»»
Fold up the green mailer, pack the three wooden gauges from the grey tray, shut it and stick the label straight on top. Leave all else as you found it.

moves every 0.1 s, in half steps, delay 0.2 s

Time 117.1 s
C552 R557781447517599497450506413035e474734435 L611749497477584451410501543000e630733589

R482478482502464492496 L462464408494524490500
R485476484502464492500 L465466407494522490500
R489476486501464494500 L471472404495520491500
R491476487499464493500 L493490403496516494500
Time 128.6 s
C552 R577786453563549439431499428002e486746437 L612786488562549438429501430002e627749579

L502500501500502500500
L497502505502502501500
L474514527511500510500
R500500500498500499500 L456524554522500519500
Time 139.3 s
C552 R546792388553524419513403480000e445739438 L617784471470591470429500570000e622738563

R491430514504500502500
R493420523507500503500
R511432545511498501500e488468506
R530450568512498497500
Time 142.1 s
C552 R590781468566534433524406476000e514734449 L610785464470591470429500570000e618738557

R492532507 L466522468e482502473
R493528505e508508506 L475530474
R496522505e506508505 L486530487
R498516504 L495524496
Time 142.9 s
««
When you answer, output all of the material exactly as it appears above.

Fold up the green mailer, pack the three wooden gauges from the grey tray, shut it and stick the label straight on top. Leave all else as you found it.

moves every 0.1 s, in half steps, delay 0.2 s

Time 117.1 s
C552 R557781447517599497450506413035e474734435 L611749497477584451410501543000e630733589

R482478482502464492496 L462464408494524490500
R485476484502464492500 L465466407494522490500
R489476486501464494500 L471472404495520491500
R491476487499464493500 L493490403496516494500
Time 128.6 s
C552 R577786453563549439431499428002e486746437 L612786488562549438429501430002e627749579

L502500501500502500500
L497502505502502501500
L474514527511500510500
R500500500498500499500 L456524554522500519500
Time 139.3 s
C552 R546792388553524419513403480000e445739438 L617784471470591470429500570000e622738563

R491430514504500502500
R493420523507500503500
R511432545511498501500e488468506
R530450568512498497500
Time 142.1 s
C552 R590781468566534433524406476000e514734449 L610785464470591470429500570000e618738557

R492532507 L466522468e482502473
R493528505e508508506 L475530474
R496522505e506508505 L486530487
R498516504 L495524496
Time 142.9 s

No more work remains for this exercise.